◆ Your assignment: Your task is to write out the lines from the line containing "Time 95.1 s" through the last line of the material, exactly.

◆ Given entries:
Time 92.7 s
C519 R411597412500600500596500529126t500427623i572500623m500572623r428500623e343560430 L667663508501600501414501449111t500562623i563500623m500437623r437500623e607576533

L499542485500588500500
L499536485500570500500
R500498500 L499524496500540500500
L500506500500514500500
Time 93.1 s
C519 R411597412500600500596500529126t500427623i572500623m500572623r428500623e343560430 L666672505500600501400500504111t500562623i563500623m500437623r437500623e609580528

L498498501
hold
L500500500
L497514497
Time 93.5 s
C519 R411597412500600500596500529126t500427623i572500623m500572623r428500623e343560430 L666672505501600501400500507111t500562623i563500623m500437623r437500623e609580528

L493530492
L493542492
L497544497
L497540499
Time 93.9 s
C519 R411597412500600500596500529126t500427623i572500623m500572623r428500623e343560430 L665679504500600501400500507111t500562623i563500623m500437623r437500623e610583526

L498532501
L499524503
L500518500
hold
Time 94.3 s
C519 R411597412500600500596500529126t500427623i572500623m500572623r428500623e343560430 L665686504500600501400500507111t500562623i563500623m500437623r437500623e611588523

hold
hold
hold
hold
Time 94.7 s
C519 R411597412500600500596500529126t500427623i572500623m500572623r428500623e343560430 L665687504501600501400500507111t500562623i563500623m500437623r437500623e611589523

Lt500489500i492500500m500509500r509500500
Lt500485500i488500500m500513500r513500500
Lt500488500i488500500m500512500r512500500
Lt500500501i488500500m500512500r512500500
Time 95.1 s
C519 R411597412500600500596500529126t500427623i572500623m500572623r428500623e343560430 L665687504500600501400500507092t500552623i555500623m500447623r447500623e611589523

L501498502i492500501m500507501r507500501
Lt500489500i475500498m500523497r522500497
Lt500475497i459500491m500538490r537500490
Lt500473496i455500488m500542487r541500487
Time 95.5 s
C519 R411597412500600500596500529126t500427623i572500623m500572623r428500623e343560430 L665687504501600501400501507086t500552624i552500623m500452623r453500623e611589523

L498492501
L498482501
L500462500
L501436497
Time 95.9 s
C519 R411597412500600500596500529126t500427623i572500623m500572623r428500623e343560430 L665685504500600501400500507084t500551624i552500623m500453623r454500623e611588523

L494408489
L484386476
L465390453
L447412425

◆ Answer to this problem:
Time 95.1 s
C519 R411597412500600500596500529126t500427623i572500623m500572623r428500623e343560430 L665687504500600501400500507092t500552623i555500623m500447623r447500623e611589523

L501498502i492500501m500507501r507500501
Lt500489500i475500498m500523497r522500497
Lt500475497i459500491m500538490r537500490
Lt500473496i455500488m500542487r541500487
Time 95.5 s
C519 R411597412500600500596500529126t500427623i572500623m500572623r428500623e343560430 L665687504501600501400501507086t500552624i552500623m500452623r453500623e611589523

L498492501
L498482501
L500462500
L501436497
Time 95.9 s
C519 R411597412500600500596500529126t500427623i572500623m500572623r428500623e343560430 L665685504500600501400500507084t500551624i552500623m500453623r454500623e611588523

L494408489
L484386476
L465390453
L447412425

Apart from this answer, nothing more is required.